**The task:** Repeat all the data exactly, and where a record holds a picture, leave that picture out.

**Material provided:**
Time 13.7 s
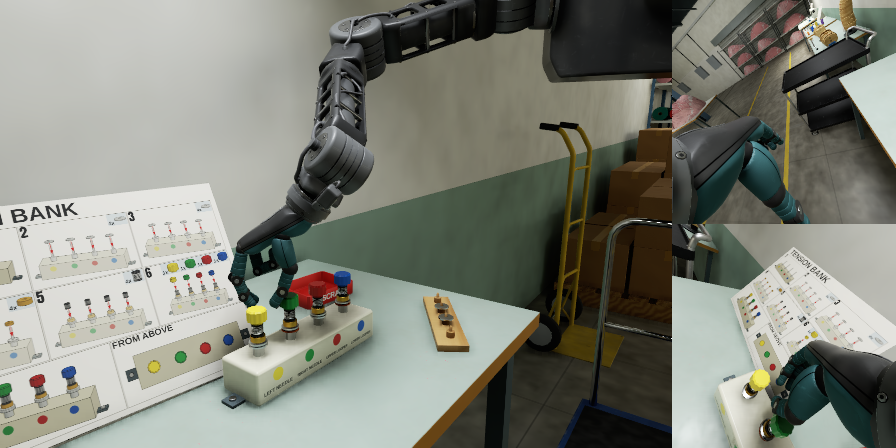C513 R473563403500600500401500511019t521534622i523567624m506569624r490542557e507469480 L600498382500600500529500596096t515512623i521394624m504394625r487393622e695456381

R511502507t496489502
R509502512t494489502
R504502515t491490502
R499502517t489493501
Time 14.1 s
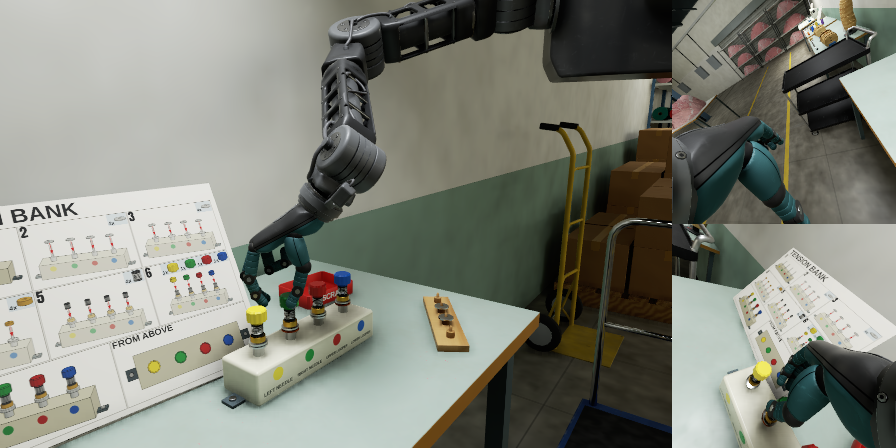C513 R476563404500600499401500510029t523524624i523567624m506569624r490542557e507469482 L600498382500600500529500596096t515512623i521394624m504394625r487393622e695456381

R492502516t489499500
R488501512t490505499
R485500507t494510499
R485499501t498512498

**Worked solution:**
Time 13.7 s
C513 R473563403500600500401500511019t521534622i523567624m506569624r490542557e507469480 L600498382500600500529500596096t515512623i521394624m504394625r487393622e695456381

R511502507t496489502
R509502512t494489502
R504502515t491490502
R499502517t489493501
Time 14.1 s
C513 R476563404500600499401500510029t523524624i523567624m506569624r490542557e507469482 L600498382500600500529500596096t515512623i521394624m504394625r487393622e695456381

R492502516t489499500
R488501512t490505499
R485500507t494510499
R485499501t498512498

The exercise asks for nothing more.